Dejó la frase en suspenso, obviamente esperando que ella la completara. Pero Alannah no encontraba las palabras ni la fuerza para decirlas.
—Dímelo.
Sonó como una orden, cargada con la arrogancia de todas las generaciones de aristócratas que habían conformado la dinastía de los Márquez. Era la voz de un hombre que estaba acostumbrado a ser obedecido y esperaba serlo en ese momento. A Alannah empezaron a temblarle las piernas y pensó que le fallarían las rodillas.
—Raúl, por favor… —empezó, pero él la cortó con un gesto imperioso y salvaje.
—¡Dímelo! —ordenó—. Y dime la verdad, toda; me daré cuenta si mientes.
Alannah no tenía ninguna duda al respecto. No se atrevería a mentirle, por miedo a las consecuencias si lo hacía y él lo descubría después. Tenía una impresionante habilidad para leer la verdad en su rostro y no se habría atrevido a mirarlo a los ojos. Pero no sabía cómo decirle…
—¡Conducía él!
Las palabras eran un eco tan perfecto de lo que estaba pensando, que creyó por un instante haberlas dicho ella. Después comprendió, con horror, que la verdad era peor. Raúl había visto en su expresión las palabras que no se atrevía a decir y se las había escupido a la cara con furia y mirada gélida.

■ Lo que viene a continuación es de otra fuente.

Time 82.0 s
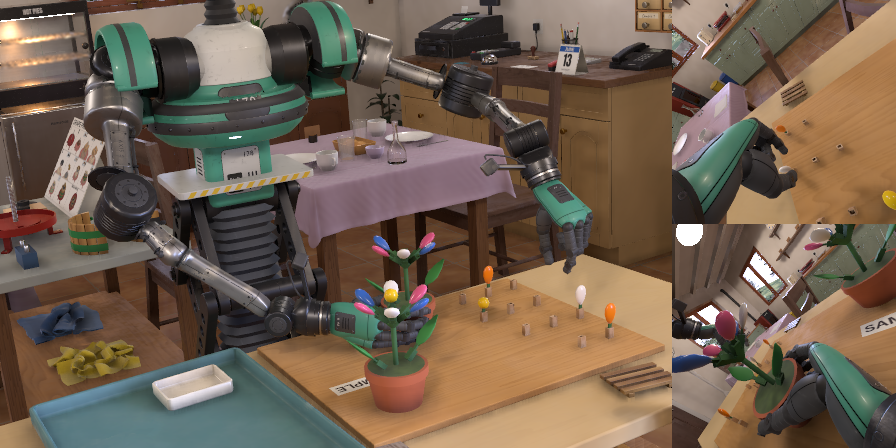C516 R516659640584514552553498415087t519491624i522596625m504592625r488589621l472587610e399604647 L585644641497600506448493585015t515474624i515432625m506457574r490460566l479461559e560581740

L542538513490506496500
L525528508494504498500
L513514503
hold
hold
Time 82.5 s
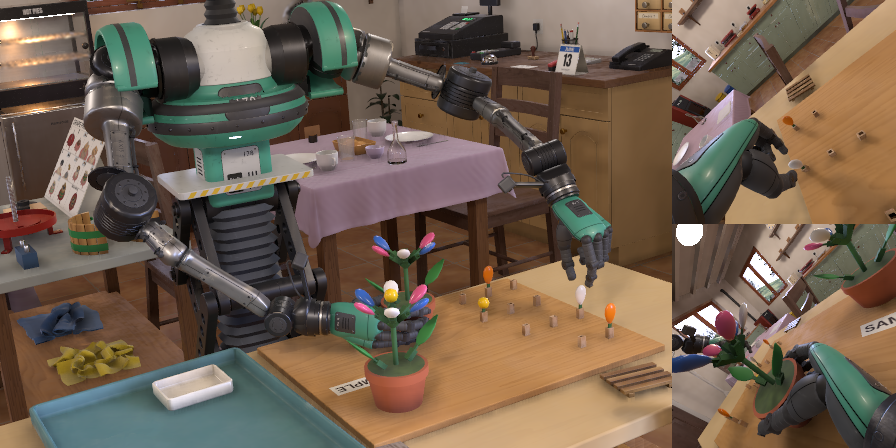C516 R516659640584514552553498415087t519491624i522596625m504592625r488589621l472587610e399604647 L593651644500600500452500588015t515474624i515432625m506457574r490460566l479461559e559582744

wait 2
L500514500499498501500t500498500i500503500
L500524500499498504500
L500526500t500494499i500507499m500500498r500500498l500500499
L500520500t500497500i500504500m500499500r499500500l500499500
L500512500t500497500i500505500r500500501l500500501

—Tu hermano conducía el coche que mató a Lorena ¿verdad? ¿Verdad? —gritó con brutal una respuesta inmediata.
—Sí… —susurró. Raúl alzó los brazos con un gesto que expresaba perfectamente la violencia de sus pensamientos. Se apartó de ella y empezó a recorrer el salón de un lado a otro, Alannah pensó que parecía un feroz tigre enjaulado, uno demasiado grande y poderoso para estar confinado en su diminuto piso.
—Raúl… —empezó. Pero él sacudió la cabeza con brusquedad.
—No le haría daño —masculló con voz airada—. Oh, no, no le haría daño… ¡simplemente la mató!